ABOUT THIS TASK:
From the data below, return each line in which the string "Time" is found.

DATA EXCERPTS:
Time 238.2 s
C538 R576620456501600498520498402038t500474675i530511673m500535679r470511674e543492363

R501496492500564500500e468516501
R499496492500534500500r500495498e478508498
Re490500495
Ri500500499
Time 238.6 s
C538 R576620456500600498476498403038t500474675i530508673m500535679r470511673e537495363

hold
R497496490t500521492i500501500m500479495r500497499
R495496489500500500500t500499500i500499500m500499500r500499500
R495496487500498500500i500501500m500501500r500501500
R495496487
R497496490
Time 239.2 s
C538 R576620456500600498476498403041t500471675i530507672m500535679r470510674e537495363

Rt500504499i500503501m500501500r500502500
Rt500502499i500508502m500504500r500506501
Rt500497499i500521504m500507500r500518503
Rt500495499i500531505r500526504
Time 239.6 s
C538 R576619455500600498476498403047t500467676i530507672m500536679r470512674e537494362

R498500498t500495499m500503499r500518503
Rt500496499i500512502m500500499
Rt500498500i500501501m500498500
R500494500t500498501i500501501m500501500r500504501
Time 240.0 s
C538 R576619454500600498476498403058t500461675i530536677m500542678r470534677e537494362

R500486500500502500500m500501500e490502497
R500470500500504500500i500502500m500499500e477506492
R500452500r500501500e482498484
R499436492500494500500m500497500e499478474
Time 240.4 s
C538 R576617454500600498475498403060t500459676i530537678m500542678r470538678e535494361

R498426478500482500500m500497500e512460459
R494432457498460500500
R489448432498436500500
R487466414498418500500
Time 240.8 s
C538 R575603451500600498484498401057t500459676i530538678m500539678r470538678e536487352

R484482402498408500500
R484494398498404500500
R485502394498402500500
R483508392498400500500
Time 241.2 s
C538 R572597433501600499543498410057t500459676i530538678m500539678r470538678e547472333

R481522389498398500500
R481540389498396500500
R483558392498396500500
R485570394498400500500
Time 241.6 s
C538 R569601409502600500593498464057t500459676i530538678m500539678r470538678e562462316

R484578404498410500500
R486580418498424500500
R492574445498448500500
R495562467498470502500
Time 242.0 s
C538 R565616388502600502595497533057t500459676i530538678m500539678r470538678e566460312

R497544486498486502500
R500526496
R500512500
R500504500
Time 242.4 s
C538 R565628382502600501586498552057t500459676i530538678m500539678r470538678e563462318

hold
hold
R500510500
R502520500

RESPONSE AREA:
Time 238.2 s
Time 238.6 s
Time 239.2 s
Time 239.6 s
Time 240.0 s
Time 240.4 s
Time 240.8 s
Time 241.2 s
Time 241.6 s
Time 242.0 s
Time 242.4 s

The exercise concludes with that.